Thursday 9 April 2009

A law unto themselves

Once again the police have blood on their hands and a cover-up is already well under way. That’s the only conclusion you can draw from the video of the gratuitous police attack on bystander Ian Tomlinson during last week’s G20 protests in the City of London, soon after which he collapsed and died. The police had the area covered from every angle by CCTV and by their own photographers and must have known what happened. Yet the first official statement said that Tomlinson just happened to be found in a side street and that the Met’s brave police were attacked when they went to his assistance!
Sounds familiar? Jean Charles de Menezes, you will recall, was alleged to have leapt over a Tube ticket barrier and was wearing a bulky jacket, clearly trying to evade the police. None of this, naturally enough, turned out to be true. Yet no one was prosecuted for the execution of the Brazilian electrician while he sat reading his newspaper. And you can bet that the same will apply in the case of Tomlinson.
Why? Because the police are always only “doing their duty” in “difficult circumstances”. And what is this higher “duty” that allows them to behave with impunity and do things that ordinary citizens would end up in jail for? The duty in question conferred on the police by the state is to protect the status quo of capitalist society by whatever means are necessary, lawful and otherwise.
The first professional police force in the world was set up first in London in the 1830s and then throughout the rest of the country at a time of major social and political unrest. Workers had demanded and been refused the vote, trade unionists were deported from Dorset for illegally combining and riots were breaking out against the introduction of the workhouse for the unemployed.
The Royal Commission on the Police 1839 reported that the creation of a force throughout the country was a way in which “the constitutional authority of the supreme executive is thus emphatically asserted”. What the commission was talking about was the authority of the state as a whole in relation to maintaining and developing capitalism in terms of private property, as our book Unmasking the State – a rough guide to real democracy elaborates in more detail.

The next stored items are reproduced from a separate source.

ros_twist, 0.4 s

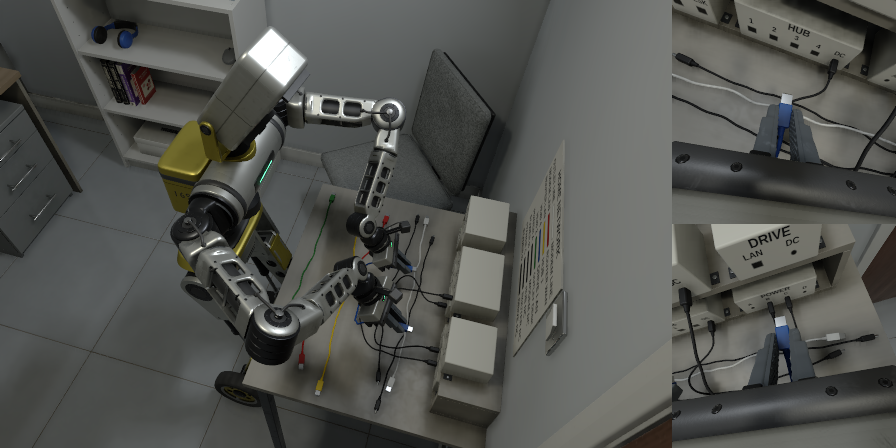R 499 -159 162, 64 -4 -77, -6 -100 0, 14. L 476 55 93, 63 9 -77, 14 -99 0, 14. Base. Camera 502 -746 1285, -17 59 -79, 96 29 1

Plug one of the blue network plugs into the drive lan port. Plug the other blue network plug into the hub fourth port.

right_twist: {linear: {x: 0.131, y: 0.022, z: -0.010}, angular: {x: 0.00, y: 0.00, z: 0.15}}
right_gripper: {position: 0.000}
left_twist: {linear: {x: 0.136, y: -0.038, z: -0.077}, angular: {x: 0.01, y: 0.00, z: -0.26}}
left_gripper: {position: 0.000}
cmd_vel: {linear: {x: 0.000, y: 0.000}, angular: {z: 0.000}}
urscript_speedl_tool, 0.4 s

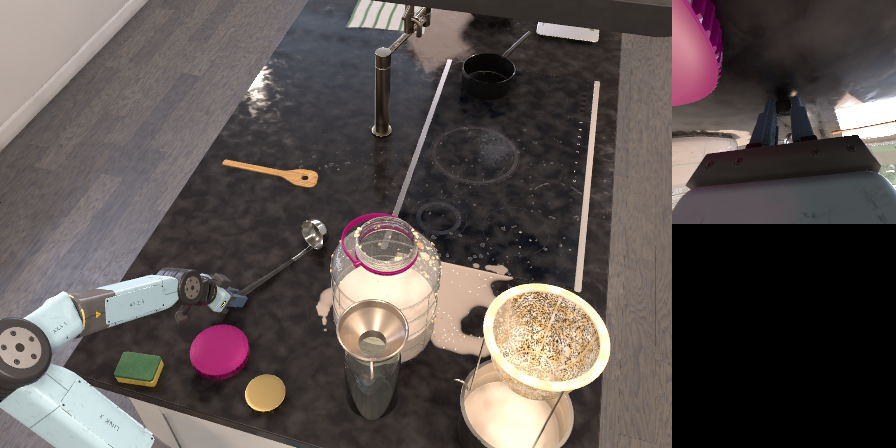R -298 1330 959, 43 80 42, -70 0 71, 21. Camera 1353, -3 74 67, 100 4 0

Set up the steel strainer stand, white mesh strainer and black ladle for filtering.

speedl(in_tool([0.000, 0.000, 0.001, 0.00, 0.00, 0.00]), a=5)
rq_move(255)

And that’s how the boys in blue have behaved ever since, with the notable exception of the London police strike after World War One when demands for an independent union were ruthlessly crushed. The high command of the state in the shape of senior officers sets the tone with wild statements about a “summer of rage” on the streets and then the unthinking plods are sent into action to do their worst, which they gleefully do. That’s what happened at the Climate Camp in Kent last year and is routine for just about any protest or action that is not some orderly march from point A to point B.
As the economic slump develops, more and more people will act to defend their jobs and their livelihoods. The police are being prepared for this by the sinister and secret Association of Chief Police Officers (ACPO). This is the organisation that did the Thatcher’s government’s bidding during the miners’ strike, which began 25 years ago. In the course of that dispute, a total of 11,000 miners were arrested, 7,000 injured, eleven people died, and 1,000 men were sacked. More than 100 were jailed.

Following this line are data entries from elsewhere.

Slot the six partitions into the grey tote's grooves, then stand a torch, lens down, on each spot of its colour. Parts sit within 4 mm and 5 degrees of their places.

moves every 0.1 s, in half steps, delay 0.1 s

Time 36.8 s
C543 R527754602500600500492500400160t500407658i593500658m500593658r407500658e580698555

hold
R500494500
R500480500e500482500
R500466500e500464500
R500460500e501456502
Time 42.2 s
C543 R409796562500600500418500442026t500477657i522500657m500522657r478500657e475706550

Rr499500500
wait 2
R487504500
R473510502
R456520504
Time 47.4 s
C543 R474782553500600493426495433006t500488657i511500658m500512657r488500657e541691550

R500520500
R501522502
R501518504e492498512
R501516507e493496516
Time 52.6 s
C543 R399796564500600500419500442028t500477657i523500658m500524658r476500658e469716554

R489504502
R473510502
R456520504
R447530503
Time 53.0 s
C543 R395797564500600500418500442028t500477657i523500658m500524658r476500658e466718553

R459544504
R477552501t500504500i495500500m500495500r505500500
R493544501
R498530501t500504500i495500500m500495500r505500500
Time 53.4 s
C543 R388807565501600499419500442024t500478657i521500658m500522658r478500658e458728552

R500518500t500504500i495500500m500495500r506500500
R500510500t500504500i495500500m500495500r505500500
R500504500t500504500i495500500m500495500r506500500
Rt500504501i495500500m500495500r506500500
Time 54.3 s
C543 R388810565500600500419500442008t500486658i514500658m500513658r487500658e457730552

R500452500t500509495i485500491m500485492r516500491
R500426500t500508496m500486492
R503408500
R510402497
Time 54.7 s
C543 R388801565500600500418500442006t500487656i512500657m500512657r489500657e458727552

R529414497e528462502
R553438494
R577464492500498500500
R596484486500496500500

The present capitalist state is clearly an alienating power that is undemocratic and more or less the plaything of the corporations and banks. The police, together with the army and the spy agencies, are this state’s enforcers and nothing will change their historic role. This should add to the urgency of developing a strategy for creating a new kind of political democracy. This would be founded on co-ownership and control of resources and require the replacement of institutions like the police with new forms of community control.